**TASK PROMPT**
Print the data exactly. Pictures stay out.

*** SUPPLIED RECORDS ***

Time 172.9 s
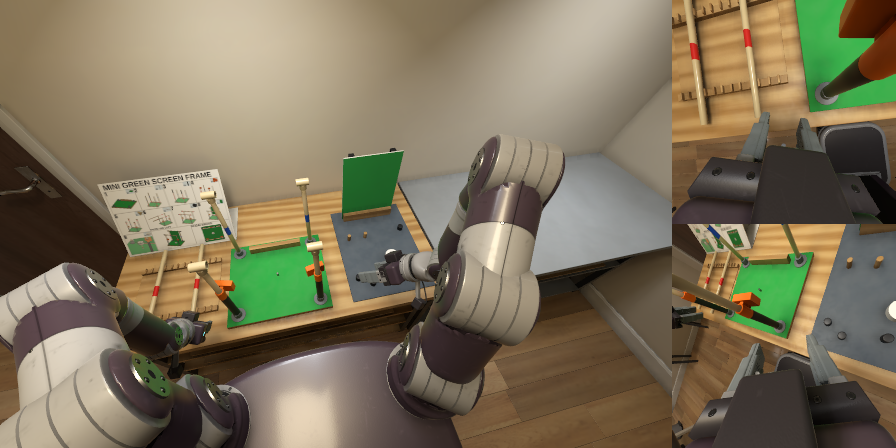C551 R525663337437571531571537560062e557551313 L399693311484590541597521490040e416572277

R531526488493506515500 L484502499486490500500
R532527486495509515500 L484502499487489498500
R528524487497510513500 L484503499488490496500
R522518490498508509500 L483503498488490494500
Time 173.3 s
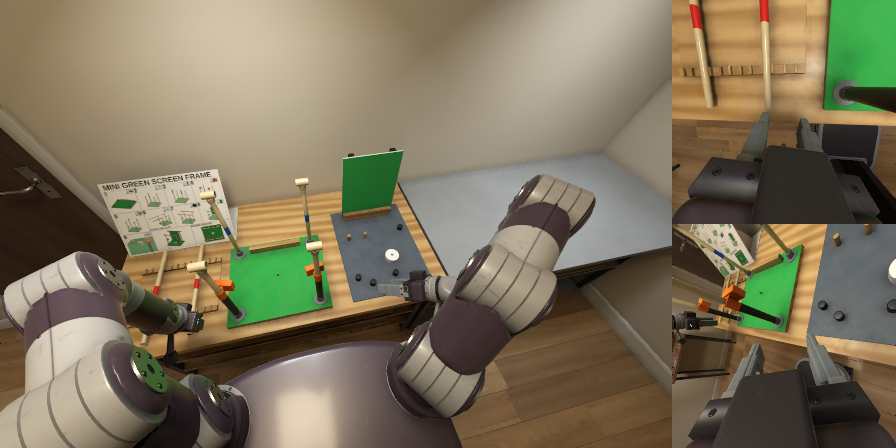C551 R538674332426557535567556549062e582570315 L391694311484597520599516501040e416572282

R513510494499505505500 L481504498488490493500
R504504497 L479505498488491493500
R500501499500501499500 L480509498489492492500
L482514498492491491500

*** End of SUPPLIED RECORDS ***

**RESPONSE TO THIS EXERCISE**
Time 172.9 s
C551 R525663337437571531571537560062e557551313 L399693311484590541597521490040e416572277

R531526488493506515500 L484502499486490500500
R532527486495509515500 L484502499487489498500
R528524487497510513500 L484503499488490496500
R522518490498508509500 L483503498488490494500
Time 173.3 s
C551 R538674332426557535567556549062e582570315 L391694311484597520599516501040e416572282

R513510494499505505500 L481504498488490493500
R504504497 L479505498488491493500
R500501499500501499500 L480509498489492492500
L482514498492491491500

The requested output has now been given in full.